Prior to the civil war, UN inspectors and weapons experts estimated that Assad’s regime held stockpiles of up to 1,000 metric tons of neurotoxins such as Sarin and other nerve agents.

When weaponised, these nerve agents are in gel or liquid form and carried in the warheads of artillery shells or missiles. Each projectile would carry a few litres of agent. In order to be fully effective, a concentrated artillery barrage would be required to generate sufficient levels of gas and aerosol to achieve an effective “kill ratio”.

Chemical attack

Such a sustained artillery barrage was used by Saddam Hussein’s forces in the infamous chemical weapon attack on the town of Halabja in 1988. In that attack Saddam’s forces used a blood agent, hydrogen cyanide, to murder 5,000 men, women and children.

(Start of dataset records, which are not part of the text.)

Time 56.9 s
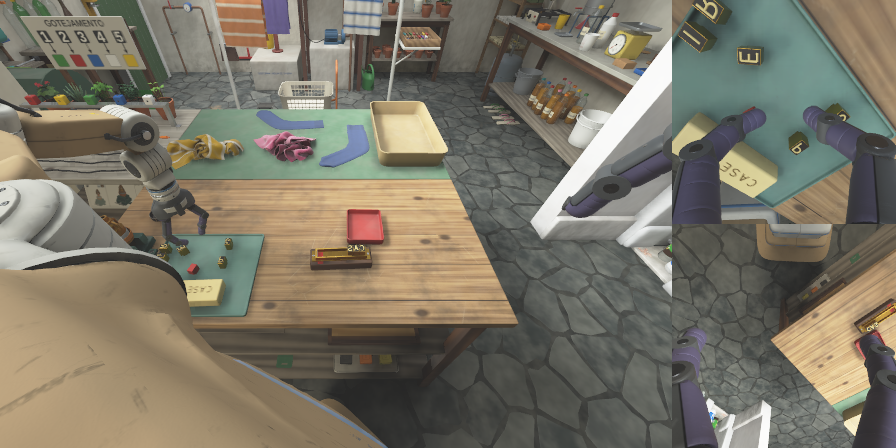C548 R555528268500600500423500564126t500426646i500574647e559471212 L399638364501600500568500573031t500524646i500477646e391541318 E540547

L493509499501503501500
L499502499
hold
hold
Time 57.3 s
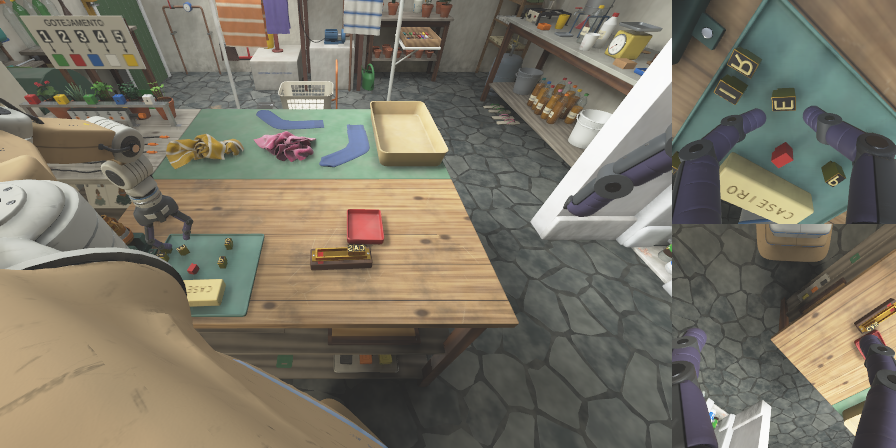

Death by chemical weapon is always indiscriminate and excruciatingly painful. In Halabja, the victims would have drowned as their lungs filled with their own blood.

Assad’s regime is believed to have used the nerve agent Sarin in 2013 to kill 1,429 civilians in Eastern Ghouta, a suburb of Damascus. Among the dead were 426 children. Such an attack, in terms of scale and concentration of fire, matches the profile of a conventional chemical attack mounted with the type of artillery assets available to a state actor.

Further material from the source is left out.